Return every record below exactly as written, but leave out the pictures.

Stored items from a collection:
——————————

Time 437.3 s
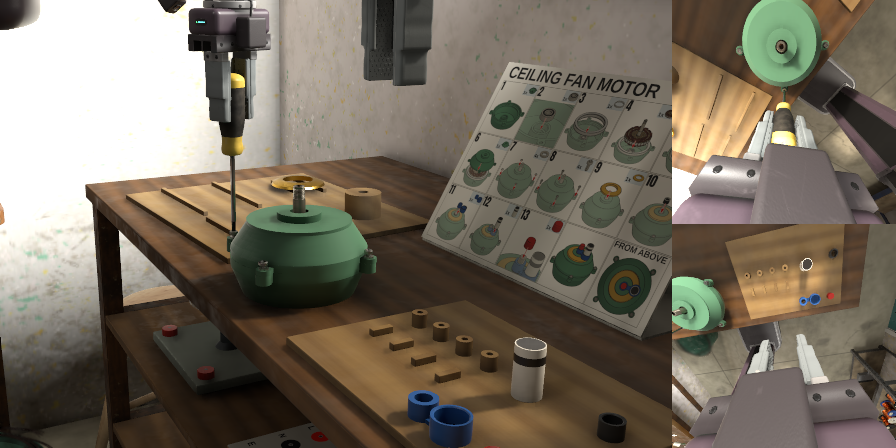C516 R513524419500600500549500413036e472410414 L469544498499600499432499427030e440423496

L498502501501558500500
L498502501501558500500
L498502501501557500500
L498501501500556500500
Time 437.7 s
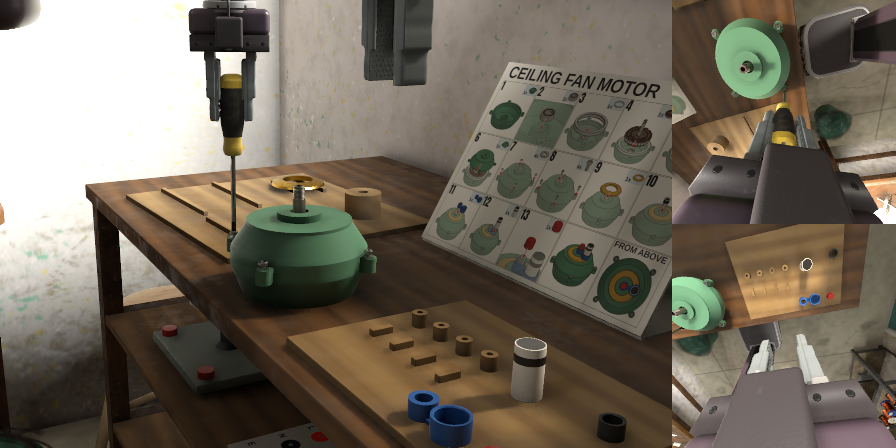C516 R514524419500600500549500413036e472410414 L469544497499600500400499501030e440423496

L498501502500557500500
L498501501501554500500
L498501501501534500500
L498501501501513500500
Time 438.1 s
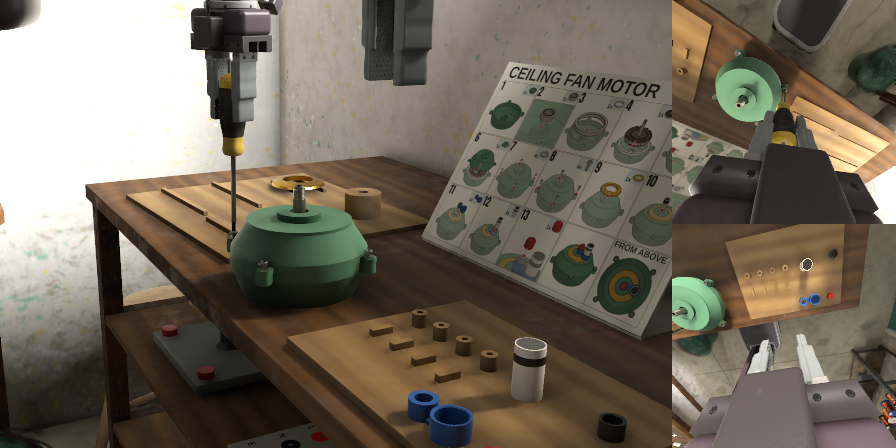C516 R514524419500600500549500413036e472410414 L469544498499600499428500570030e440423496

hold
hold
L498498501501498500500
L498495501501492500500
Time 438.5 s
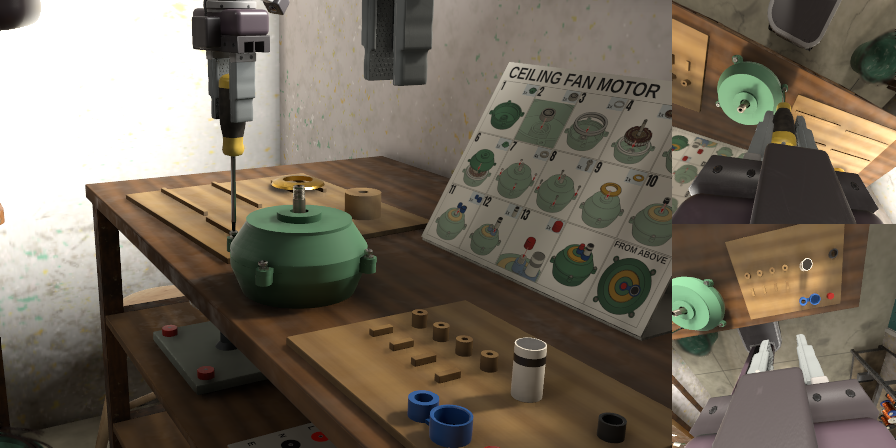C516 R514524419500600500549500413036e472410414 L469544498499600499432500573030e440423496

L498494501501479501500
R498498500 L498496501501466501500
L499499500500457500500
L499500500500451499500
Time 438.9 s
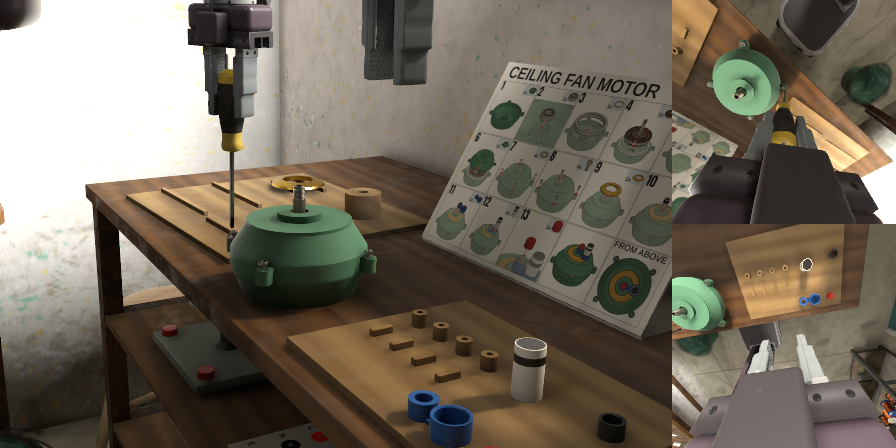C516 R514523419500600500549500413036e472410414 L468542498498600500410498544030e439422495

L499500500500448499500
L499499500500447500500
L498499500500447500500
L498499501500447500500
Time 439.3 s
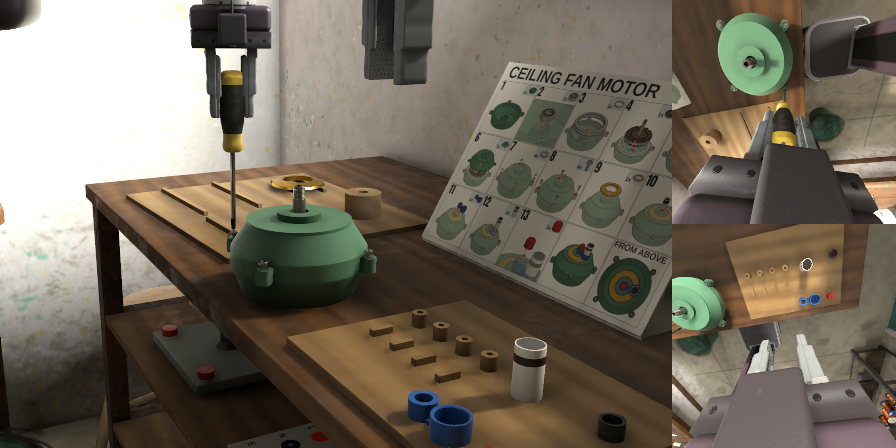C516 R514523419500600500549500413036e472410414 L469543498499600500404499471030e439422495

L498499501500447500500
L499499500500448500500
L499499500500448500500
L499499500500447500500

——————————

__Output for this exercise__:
Time 437.3 s
C516 R513524419500600500549500413036e472410414 L469544498499600499432499427030e440423496

L498502501501558500500
L498502501501558500500
L498502501501557500500
L498501501500556500500
Time 437.7 s
C516 R514524419500600500549500413036e472410414 L469544497499600500400499501030e440423496

L498501502500557500500
L498501501501554500500
L498501501501534500500
L498501501501513500500
Time 438.1 s
C516 R514524419500600500549500413036e472410414 L469544498499600499428500570030e440423496

hold
hold
L498498501501498500500
L498495501501492500500
Time 438.5 s
C516 R514524419500600500549500413036e472410414 L469544498499600499432500573030e440423496

L498494501501479501500
R498498500 L498496501501466501500
L499499500500457500500
L499500500500451499500
Time 438.9 s
C516 R514523419500600500549500413036e472410414 L468542498498600500410498544030e439422495

L499500500500448499500
L499499500500447500500
L498499500500447500500
L498499501500447500500
Time 439.3 s
C516 R514523419500600500549500413036e472410414 L469543498499600500404499471030e439422495

L498499501500447500500
L499499500500448500500
L499499500500448500500
L499499500500447500500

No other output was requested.